Suspense thriller attempt falls short
David Herkt forgives Christopher Bollen’s novel its faults because of its value as entertainment.
The Eastern Mediterranean and the islands of the Aegean Sea have long been the mainstays of literary bestsellers. There is the blazing light, the blue waters, gnarled olive trees and the easilypierced veneer of contemporary life laid over a more ancient world.
Christopher Bollen’s The Destroyers is a novel that hopes to use this tradition. It would like to have the same sexual ambivalence as a Patricia Highsmith, reveal the intelligence of a Lawrence Durrell and play the psychological games of a John Fowles. It also has ambitions to be a suspenseful thriller.
Ian Bledsoe, disinherited by his late father, escaping the emotional fallout and family complexities of the death, arrives on the island of Patmos. His childhood friend Charlie, the son of a wealthy family, has a yacht-charter business and has offered Ian a refuge.
It’s a world of bright summer, sunglasses and drunkenness. Charlie has a complex personal life with Sonny, an ex-girlfriend, and their child. Ian also encounters an ex-girlfriend of his own, Louise. It is as if they have all stepped back to an earlier moment in their lives.
However, there are hints of other entanglements. A bomb explodes outside a cafe where Charlie is due for a coffee.

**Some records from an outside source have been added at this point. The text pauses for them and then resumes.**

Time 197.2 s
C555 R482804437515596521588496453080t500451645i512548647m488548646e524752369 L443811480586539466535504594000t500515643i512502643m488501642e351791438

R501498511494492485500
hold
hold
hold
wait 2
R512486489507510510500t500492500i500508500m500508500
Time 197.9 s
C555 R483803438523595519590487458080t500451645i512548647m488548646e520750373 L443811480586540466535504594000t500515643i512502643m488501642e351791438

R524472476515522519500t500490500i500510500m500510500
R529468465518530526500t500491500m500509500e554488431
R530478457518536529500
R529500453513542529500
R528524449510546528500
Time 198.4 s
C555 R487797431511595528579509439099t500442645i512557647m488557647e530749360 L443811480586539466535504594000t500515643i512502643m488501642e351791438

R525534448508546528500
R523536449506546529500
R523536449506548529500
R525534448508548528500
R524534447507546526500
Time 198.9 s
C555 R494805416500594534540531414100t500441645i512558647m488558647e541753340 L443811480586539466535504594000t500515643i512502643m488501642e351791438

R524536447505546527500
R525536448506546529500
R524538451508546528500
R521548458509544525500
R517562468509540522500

A sinister quasi-religious cult of ‘‘hippies’’ seems to hang around the periphery of every incident. Patmos is the island where St John had the revelations that make up the last book of The Bible, but mysteries only multiply in Bollen’s novel, where it seems that bastardised tourism has replaced religion.
Charlie’s ‘‘business plans’’ are as mysterious as everything else. His circle of friends are often people who
rely primarily on his largesse, like Miles who also seems intent on seducing Sonny. Charlie’s gay male cousin and his Polish boyfriend fight and make love. The Greek charter-boat employees have mysterious passions of their own.
Then Ian is asked to cover for Charlie for a few days to allow him to go to Turkey, but the subterfuge appears far more elaborate than necessary…
The Destroyers is not competition for Highsmith, Durrell or Fowles. The novel has neither the density of writing nor the intelligence. The reader, in fact, longs for them, to somehow crystallise the perceptions, incidents and landscapes that seem to hang tantalisingly out of view.
Bollen’s book is a heat-struck exploration of a group of international expatriates, sprawling over 483 pages, with a vivid incident every so often to startle the reader. However, it can be forgiven its faults because of its value as entertainment, much as if it were a Greek holiday taken by the imagination.